The video was played by defense attorneys for BSO Deputies Christopher Krickovich and Sgt. Gregory LaCerra. Both deputies say the prosecutions against them should cease.

Prosecutors say the deputies used excessive force and they have been charged with battery. The video from that day shows the teen's head hitting the pavement while Krickovich is on top of him.

Late Monday afternoon, a woman testified who works at Taravella High School and was hired to help with the students who go to the parking lot after school where a McDonald’s is located.

"It got to where the kids started fighting even with the officer there. I would have to go out and tell the officer they are having a fight over here," Mamie Williams said.

Williams said she had been working after school at the McDonald’s a decade before things went downhill.

“Around about ‘16 or ‘17 it’s terrible.
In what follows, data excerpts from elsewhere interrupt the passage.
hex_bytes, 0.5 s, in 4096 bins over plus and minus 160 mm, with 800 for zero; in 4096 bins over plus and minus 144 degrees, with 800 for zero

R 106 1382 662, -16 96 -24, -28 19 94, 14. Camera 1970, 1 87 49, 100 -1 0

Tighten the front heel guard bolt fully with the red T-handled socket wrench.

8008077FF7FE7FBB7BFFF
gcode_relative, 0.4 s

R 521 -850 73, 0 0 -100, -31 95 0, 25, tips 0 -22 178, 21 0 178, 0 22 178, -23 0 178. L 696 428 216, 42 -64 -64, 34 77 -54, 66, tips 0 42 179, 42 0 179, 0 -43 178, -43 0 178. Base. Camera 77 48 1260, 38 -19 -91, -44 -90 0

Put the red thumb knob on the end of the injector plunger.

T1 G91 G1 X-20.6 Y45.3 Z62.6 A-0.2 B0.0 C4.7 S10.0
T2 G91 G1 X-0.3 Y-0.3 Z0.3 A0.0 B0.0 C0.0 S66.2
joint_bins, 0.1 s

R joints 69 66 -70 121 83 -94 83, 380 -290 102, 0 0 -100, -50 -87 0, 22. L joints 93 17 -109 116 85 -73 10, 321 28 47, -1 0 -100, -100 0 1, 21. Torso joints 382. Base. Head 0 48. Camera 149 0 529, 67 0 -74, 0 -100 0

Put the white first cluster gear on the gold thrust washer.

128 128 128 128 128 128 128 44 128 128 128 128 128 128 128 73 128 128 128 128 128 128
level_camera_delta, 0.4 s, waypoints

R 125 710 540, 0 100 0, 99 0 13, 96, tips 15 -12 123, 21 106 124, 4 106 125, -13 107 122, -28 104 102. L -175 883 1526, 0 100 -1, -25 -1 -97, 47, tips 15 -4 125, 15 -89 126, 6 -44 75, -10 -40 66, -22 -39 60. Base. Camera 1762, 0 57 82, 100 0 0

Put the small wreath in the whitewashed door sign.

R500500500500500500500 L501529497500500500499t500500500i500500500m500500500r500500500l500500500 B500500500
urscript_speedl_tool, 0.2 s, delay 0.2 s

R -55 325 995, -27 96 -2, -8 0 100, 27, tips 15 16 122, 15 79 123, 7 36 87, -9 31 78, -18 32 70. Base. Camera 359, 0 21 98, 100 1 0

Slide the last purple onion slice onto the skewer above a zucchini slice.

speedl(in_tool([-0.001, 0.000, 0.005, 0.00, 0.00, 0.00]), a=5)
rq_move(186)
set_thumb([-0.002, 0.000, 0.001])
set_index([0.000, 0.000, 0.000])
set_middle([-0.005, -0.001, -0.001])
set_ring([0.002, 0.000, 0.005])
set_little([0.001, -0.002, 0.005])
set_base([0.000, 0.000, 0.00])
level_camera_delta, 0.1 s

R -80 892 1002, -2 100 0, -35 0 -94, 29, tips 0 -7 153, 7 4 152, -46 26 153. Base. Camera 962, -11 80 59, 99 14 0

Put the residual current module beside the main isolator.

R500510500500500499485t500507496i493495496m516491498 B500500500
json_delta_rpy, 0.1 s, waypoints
They are fighting everyday, every other day its got so bad,” she said.

Also testifying over zoom on Tuesday was Deputy Joseph Cona, who said he believed LaCerra was in big trouble because of the way he called for help over the radio.

"He was in distress like he was in danger,” Cona said.

Cona told Krickovich’s defense attorney, Jermey Kroll, that he hadn’t hear LaCerra ever sound like that on the radio before.

A woman working at a restaurant in the plaza also testified that the number of teens in the shopping plaza had a negative impact on their business and at times customers stayed away.

All the testimony was an effort to try and bolster the deputies' claim that it was a dangerous situation they were going into and therefore the "Stand Your Ground" immunity applies to them.

It's one of the first times law enforcement officers are using "Stand Your Ground" since the Florida Supreme Court gave it the green light. The burden is now on prosecutors to convince Levy by clear and convincing evidence that the deputies should not be granted the immunity.